On Pain of Death
Then Moses went up with Aaron, Nadab and Abihu, and seventy of the elders of Israel, and they saw the God of Israel; and under His feet there appeared to be a pavement of sapphire, as clear as the sky itself. Exodus 24:9-10 NASB
Saw – There’s just one little problem. “‘But,’ he said, ‘you cannot see my face, for no one may see me and live’” (Exodus 33:20). Apparently God forgot to mention this to the seventy elders. Or maybe He granted an exception. The text of 33:20 seems incompatible with 24:10. Rabbis in the second century B.C.E. recognized this problem, and they fixed it. The LXX doesn’t read this way. It says “they saw the place where the God of Israel stood.” According to the LXX, they didn’t see God. They just saw the “place.” Problem solved.
Well, not quite. What this means is that the LXX translation of the Hebrew “corrects” the text according to a preconceived theological bias. Eric John Wyckoff points out that this isn’t the only correction made in the LXX in these few verses:
In the closing scene of the Sinai narrative, Moses and a group of priests and elders experience a visio Dei and eat and drink on the mountaintop (Exod 24:9-11). The MT indicates twice that they actually “see God” (w. 10, 11), with no further explanation. Along with several other departures from a strictly literal translation, the LXX reports instead that they see God’s “place.” How did these variations find their way into the Greek, and which among them constitute theological exegesis embedded in the text? What concerns do they reflect, and by what criteria could they have been justified? Do they modify the passage’s literary function and theological claims?[1]

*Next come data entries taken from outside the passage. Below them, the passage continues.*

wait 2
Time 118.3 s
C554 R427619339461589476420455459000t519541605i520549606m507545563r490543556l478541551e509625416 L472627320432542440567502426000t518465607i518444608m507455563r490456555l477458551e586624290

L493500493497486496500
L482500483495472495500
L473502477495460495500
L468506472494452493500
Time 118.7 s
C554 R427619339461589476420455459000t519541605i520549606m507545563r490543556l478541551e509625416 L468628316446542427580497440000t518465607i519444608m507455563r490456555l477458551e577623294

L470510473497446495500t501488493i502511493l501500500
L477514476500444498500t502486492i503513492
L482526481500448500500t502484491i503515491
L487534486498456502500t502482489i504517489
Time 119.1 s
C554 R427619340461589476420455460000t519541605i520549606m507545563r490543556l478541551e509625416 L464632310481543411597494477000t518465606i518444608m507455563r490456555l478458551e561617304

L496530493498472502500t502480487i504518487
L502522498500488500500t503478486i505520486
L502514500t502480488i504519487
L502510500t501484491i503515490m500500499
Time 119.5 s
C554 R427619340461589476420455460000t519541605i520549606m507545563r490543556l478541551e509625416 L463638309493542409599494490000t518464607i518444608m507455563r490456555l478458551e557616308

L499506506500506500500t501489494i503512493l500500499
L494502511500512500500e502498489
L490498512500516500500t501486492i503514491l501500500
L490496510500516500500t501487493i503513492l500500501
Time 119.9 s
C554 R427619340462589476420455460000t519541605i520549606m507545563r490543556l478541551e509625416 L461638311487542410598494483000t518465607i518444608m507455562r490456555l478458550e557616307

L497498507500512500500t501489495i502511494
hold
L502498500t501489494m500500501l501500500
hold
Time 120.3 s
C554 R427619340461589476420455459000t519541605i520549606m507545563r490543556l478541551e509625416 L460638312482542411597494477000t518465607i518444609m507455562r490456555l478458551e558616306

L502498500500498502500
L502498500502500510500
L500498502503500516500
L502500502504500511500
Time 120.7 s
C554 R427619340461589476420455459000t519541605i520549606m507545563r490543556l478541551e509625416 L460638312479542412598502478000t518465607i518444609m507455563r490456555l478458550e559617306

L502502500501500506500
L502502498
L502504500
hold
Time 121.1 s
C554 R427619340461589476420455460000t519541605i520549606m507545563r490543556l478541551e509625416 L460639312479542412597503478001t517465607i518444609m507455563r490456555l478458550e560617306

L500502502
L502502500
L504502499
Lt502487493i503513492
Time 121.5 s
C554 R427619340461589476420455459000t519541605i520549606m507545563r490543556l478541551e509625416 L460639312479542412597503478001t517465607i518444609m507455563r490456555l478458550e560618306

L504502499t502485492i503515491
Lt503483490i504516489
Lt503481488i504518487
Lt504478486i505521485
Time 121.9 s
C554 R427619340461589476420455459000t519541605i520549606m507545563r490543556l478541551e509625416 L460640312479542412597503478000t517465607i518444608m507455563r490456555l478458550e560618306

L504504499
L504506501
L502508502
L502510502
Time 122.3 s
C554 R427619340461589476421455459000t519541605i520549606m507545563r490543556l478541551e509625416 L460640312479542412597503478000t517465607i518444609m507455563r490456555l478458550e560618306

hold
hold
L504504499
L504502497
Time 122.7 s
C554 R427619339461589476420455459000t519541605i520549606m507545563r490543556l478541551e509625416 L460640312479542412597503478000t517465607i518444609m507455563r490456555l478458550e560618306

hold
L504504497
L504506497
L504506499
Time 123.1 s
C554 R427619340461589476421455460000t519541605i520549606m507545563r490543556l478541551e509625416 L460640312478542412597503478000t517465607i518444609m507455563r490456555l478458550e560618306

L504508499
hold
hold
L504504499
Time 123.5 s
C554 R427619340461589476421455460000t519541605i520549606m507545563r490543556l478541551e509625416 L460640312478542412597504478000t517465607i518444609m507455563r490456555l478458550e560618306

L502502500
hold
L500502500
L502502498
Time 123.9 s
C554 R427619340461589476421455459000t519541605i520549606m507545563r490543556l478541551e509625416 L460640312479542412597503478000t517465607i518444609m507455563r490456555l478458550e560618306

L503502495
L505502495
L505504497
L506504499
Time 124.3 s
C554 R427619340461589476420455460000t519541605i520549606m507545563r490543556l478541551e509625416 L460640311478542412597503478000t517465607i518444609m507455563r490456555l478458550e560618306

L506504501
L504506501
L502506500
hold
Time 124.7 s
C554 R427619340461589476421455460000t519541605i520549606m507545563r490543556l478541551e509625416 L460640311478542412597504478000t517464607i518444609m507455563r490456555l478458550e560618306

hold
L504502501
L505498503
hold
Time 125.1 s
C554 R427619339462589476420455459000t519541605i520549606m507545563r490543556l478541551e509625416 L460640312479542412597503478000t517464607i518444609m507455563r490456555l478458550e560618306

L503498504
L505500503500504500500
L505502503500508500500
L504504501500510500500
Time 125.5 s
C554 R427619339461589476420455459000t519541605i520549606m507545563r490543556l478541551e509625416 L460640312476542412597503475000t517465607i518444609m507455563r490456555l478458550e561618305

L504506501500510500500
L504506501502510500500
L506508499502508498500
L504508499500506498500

But if the LXX consulted a different source than the MT, is this really “correction”? Could it be that the original source that the rabbis used when they produced the LXX actually read “where God stood” rather than “saw God”? Since we do not have the manuscripts that were the source of the LXX, we will never know if this is the case, but it seems more likely given the theological context of the rabbis in the second century B.C.E. that they massaged the text to eliminate the problem. In that case, what we have here is theological exegesis disguised as translation.
Why does this matter? It’s just a minor detail in the story. The reason it matters is that it indicates a willingness to alter the text based on theological bias; something that seems to have occurred in other places as well. The impact is that no one objected. The integrity of the text wasn’t as important as the theology. And if that was the case for Jewish rabbis in the second century before the Messiah, what makes us think that same linguistic program wasn’t operating in the Jewish communities after the ministry of the Messiah? The method is Jewish despite our naïve belief that texts were meticulously copied with exactitude. Apparently theological corrections were made when necessary and still considered divinely inspired. What’s good for the goose is good for the gander. Why change if the believing community is still predominately Jewish? Just fix things along the way so that the message is consistent and clear. If the Messiah doesn’t return as expected, alter the text to fit the circumstances. No more Pauline apocalyptic urgency. Now the Gospels aren’t quite so frenzied. Circumstances dictated revision. No one objected. Two thousand years later we no longer read Paul as if he were a man holding the Bible in one hand and a sign proclaiming the end of the world in the other. How did that happen?
Topical Index: LXX, exegesis, translation, apocalyptic, Exodus 24:9-10
[1] Eric John Wyckoff, “When Does Translation Become Exegesis? Exodus 24:9-11 in the Masoretic Text and the Septuagint,” The Catholic Biblical Quarterly, 74, 2012, p. 675.